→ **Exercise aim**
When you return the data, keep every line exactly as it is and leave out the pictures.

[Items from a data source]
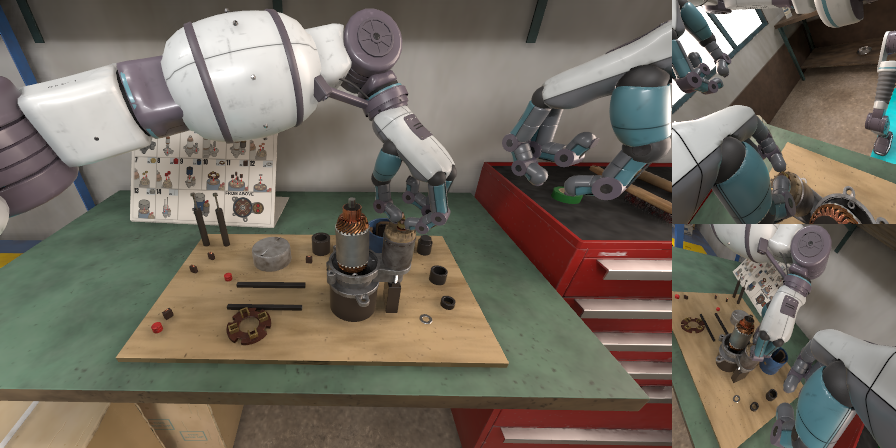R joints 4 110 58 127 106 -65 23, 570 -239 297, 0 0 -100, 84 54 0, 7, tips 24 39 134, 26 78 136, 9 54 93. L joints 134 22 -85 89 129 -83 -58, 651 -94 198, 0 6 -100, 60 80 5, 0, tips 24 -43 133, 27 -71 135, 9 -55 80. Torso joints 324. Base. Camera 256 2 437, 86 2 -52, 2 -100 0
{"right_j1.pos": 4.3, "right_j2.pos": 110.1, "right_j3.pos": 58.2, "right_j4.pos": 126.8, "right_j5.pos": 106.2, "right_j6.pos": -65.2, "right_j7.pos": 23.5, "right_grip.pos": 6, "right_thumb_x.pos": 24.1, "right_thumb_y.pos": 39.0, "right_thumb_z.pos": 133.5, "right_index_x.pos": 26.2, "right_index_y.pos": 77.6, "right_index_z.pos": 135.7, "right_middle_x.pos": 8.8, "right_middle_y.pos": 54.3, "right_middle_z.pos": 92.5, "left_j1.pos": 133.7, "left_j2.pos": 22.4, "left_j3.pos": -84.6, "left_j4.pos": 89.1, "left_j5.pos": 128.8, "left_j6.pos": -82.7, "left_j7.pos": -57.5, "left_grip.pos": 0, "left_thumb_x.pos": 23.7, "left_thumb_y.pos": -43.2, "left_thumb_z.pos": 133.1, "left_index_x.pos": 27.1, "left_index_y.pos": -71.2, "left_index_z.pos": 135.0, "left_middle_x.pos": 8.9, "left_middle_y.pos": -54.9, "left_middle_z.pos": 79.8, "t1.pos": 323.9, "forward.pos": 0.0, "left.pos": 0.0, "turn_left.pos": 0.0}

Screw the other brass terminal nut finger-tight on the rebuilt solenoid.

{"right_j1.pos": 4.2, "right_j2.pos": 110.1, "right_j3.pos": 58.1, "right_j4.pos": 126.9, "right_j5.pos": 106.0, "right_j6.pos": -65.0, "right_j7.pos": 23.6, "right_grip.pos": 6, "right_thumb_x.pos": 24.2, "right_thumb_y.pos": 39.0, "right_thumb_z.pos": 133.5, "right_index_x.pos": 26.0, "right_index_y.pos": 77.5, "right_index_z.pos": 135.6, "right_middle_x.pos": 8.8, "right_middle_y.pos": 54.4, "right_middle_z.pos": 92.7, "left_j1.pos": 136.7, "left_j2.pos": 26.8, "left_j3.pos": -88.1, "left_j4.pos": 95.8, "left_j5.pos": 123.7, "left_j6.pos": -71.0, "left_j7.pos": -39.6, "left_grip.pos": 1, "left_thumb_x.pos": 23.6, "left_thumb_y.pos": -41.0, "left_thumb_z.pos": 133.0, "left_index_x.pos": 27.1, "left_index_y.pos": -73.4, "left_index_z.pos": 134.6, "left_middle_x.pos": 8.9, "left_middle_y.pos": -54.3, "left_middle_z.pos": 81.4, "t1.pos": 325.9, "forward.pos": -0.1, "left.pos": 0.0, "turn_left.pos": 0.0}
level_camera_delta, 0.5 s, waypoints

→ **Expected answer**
R joints 4 110 58 127 106 -65 23, 570 -239 297, 0 0 -100, 84 54 0, 7, tips 24 39 134, 26 78 136, 9 54 93. L joints 134 22 -85 89 129 -83 -58, 651 -94 198, 0 6 -100, 60 80 5, 0, tips 24 -43 133, 27 -71 135, 9 -55 80. Torso joints 324. Base. Camera 256 2 437, 86 2 -52, 2 -100 0
{"right_j1.pos": 4.3, "right_j2.pos": 110.1, "right_j3.pos": 58.2, "right_j4.pos": 126.8, "right_j5.pos": 106.2, "right_j6.pos": -65.2, "right_j7.pos": 23.5, "right_grip.pos": 6, "right_thumb_x.pos": 24.1, "right_thumb_y.pos": 39.0, "right_thumb_z.pos": 133.5, "right_index_x.pos": 26.2, "right_index_y.pos": 77.6, "right_index_z.pos": 135.7, "right_middle_x.pos": 8.8, "right_middle_y.pos": 54.3, "right_middle_z.pos": 92.5, "left_j1.pos": 133.7, "left_j2.pos": 22.4, "left_j3.pos": -84.6, "left_j4.pos": 89.1, "left_j5.pos": 128.8, "left_j6.pos": -82.7, "left_j7.pos": -57.5, "left_grip.pos": 0, "left_thumb_x.pos": 23.7, "left_thumb_y.pos": -43.2, "left_thumb_z.pos": 133.1, "left_index_x.pos": 27.1, "left_index_y.pos": -71.2, "left_index_z.pos": 135.0, "left_middle_x.pos": 8.9, "left_middle_y.pos": -54.9, "left_middle_z.pos": 79.8, "t1.pos": 323.9, "forward.pos": 0.0, "left.pos": 0.0, "turn_left.pos": 0.0}

Screw the other brass terminal nut finger-tight on the rebuilt solenoid.

{"right_j1.pos": 4.2, "right_j2.pos": 110.1, "right_j3.pos": 58.1, "right_j4.pos": 126.9, "right_j5.pos": 106.0, "right_j6.pos": -65.0, "right_j7.pos": 23.6, "right_grip.pos": 6, "right_thumb_x.pos": 24.2, "right_thumb_y.pos": 39.0, "right_thumb_z.pos": 133.5, "right_index_x.pos": 26.0, "right_index_y.pos": 77.5, "right_index_z.pos": 135.6, "right_middle_x.pos": 8.8, "right_middle_y.pos": 54.4, "right_middle_z.pos": 92.7, "left_j1.pos": 136.7, "left_j2.pos": 26.8, "left_j3.pos": -88.1, "left_j4.pos": 95.8, "left_j5.pos": 123.7, "left_j6.pos": -71.0, "left_j7.pos": -39.6, "left_grip.pos": 1, "left_thumb_x.pos": 23.6, "left_thumb_y.pos": -41.0, "left_thumb_z.pos": 133.0, "left_index_x.pos": 27.1, "left_index_y.pos": -73.4, "left_index_z.pos": 134.6, "left_middle_x.pos": 8.9, "left_middle_y.pos": -54.3, "left_middle_z.pos": 81.4, "t1.pos": 325.9, "forward.pos": -0.1, "left.pos": 0.0, "turn_left.pos": 0.0}
level_camera_delta, 0.5 s, waypoints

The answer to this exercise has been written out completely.